Nearly all websites rely on a service provider like Fastly — which runs what’s called a “content delivery network” or CDN (we’ll get into what that means later on) — as a layer between internet users and the servers where their content is hosted. The problem: There are only a small handful of CDN operators. If one of them goes down — whether because of a benign software bug, as in Fastly’s case, or a cyberattack — huge swaths of the internet could go with it.
“Absolutely the biggest centralized point on the internet is these CDNs,” making them a potential target for cybercriminals or government actors, said Nick Merrill, research fellow at UC Berkeley’s Center for Long-Term Cybersecurity.
Utilities, social media platforms, news organizations, financial services, government agencies and more rely on CDNs like Fastly to operate their websites. Although Fastly was able to restore its service quickly, one can imagine problematic future scenarios if the resolution is slower.
“The problem with the internet is it’s always there until it isn’t,” said former Microsoft Chief Technology Officer David Vaskevitch, who now runs photo storage service Mylio. “For a system with so many interconnected parts, it’s not always reliable. Any one fragile part can bring it down.”

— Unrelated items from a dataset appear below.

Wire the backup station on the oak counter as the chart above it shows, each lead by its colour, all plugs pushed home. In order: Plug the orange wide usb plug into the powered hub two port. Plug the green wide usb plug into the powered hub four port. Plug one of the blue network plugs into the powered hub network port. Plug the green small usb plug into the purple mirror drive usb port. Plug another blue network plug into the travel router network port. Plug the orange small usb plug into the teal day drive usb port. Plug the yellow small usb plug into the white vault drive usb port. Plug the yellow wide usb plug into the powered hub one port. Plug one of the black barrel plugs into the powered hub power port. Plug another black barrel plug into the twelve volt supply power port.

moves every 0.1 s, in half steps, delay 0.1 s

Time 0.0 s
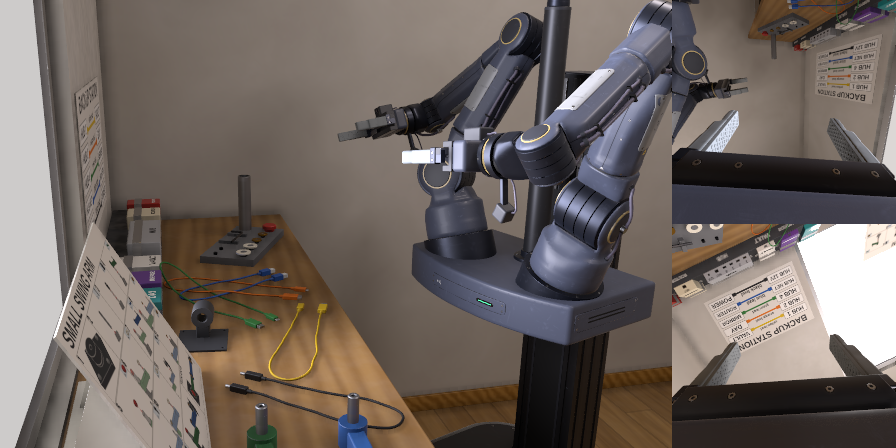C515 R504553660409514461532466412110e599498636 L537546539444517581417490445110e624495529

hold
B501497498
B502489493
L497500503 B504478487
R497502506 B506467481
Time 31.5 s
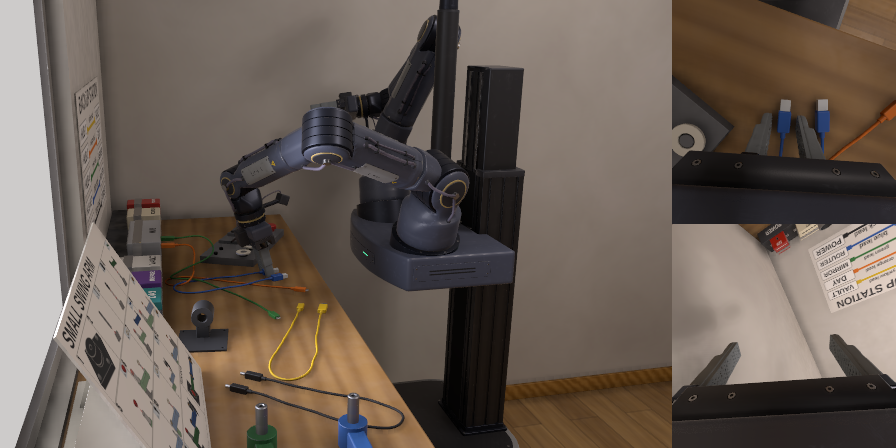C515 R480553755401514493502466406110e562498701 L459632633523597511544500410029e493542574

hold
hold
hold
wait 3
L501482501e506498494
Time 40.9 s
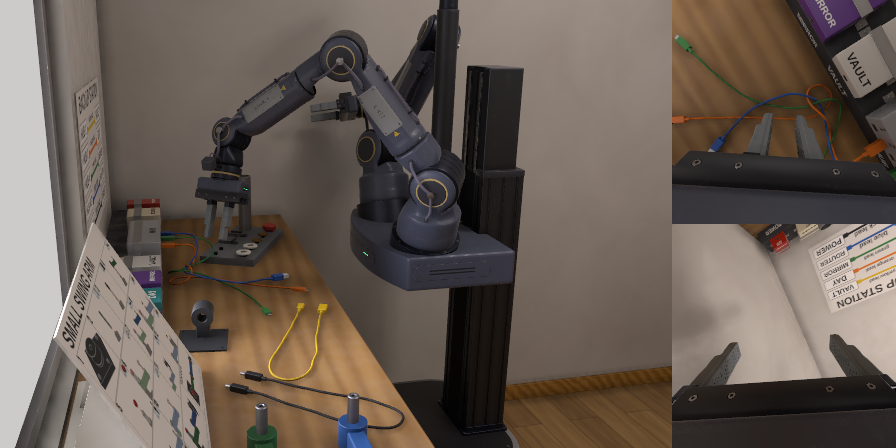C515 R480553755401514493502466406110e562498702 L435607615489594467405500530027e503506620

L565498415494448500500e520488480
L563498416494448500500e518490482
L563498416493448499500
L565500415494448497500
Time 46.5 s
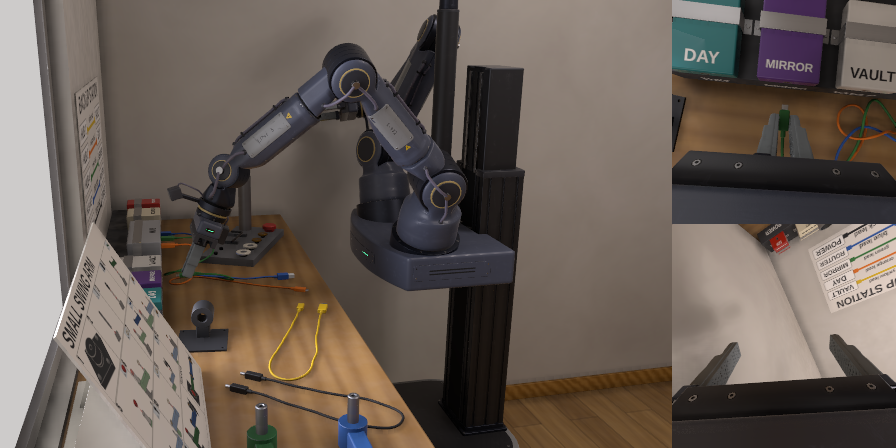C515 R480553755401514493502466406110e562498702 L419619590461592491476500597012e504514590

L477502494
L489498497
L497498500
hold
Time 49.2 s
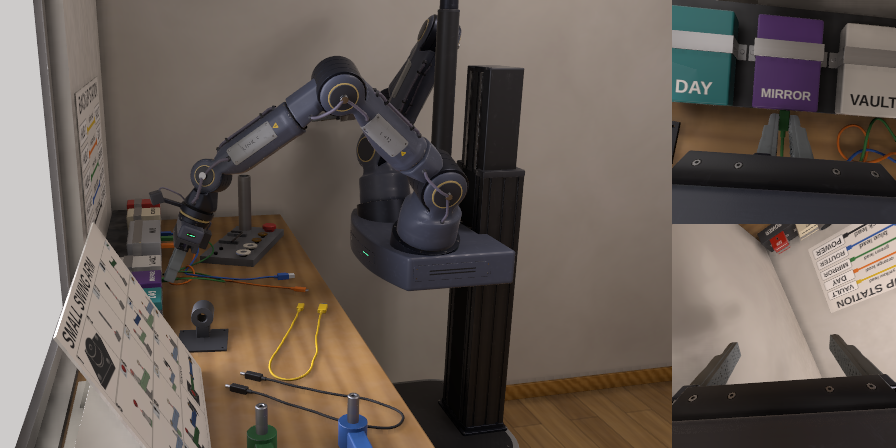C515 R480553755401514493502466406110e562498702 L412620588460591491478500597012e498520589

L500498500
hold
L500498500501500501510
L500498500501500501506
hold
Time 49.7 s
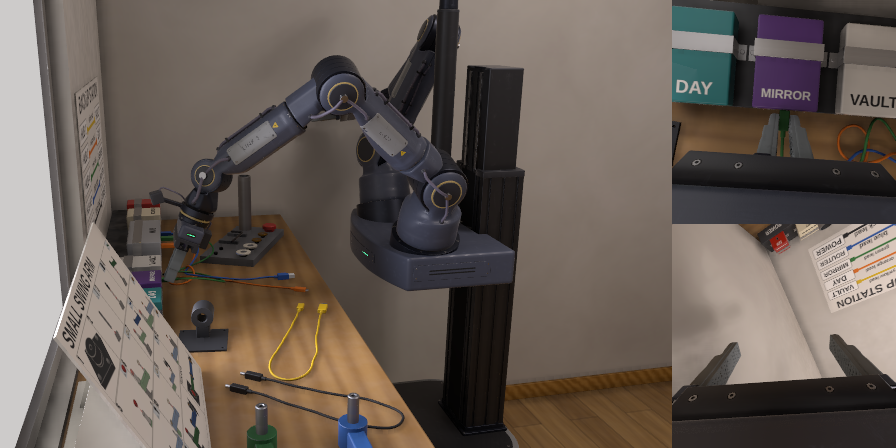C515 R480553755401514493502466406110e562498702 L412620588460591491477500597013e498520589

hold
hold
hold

Even before this week’s outage, internet infrastructure experts have been ringing the alarm about concentration in the CDN space, where the small number of major providers could make for big targets for an attack.
What is a CDN?
For websites to load and run as quickly as we expect them to, they need to have computing power located physically close — at least relatively — to the people wanting to access them.
That’s why companies like Fastly exist. Fastly’s “content delivery network” is essentially a collection of “cloud” servers distributed across various geographic locations where websites can store content in close proximity to their users. This makes it possible for apps and websites to load within seconds and enables high quality streaming. It also saves huge amounts of energy.
“They’re indispensable infrastructure,” Merrill said.
With any technology, occasional failures and outages are inevitable.
“There is no error-free internet, so the measure of success is how quickly a major internet firm like Fastly can recover from a rare outage like this,” said Doug Madory, director of internet analysis at network analytics firm Kentik.
To be sure, CDNs have backup protections in place and websites can contract with more than one CDN operator in case of failures. Most of the time, an outage will be like Tuesday’s — a temporary inconvenience. And websites could still appear online without a CDN, they’d just load slowly and be more at risk of cyberattacks.
But experts say there is still a risk that a bigger player like Cloudflare is targeted, or that multiple CDNs are hit at once.
“Worst case, it’s going to be an attack on Cloudflare,” Merrill said. “The Russian government or the Chinese government is going to take down Cloudflare and it’s going to break the internet.”
“People are really concerned rightly about antitrust issues in the tech space” Merrill said. “I don’t think that CDNs are as visible to people, but they’re probably the most important part of the core internet infrastructure that’s been privatized and centralized.”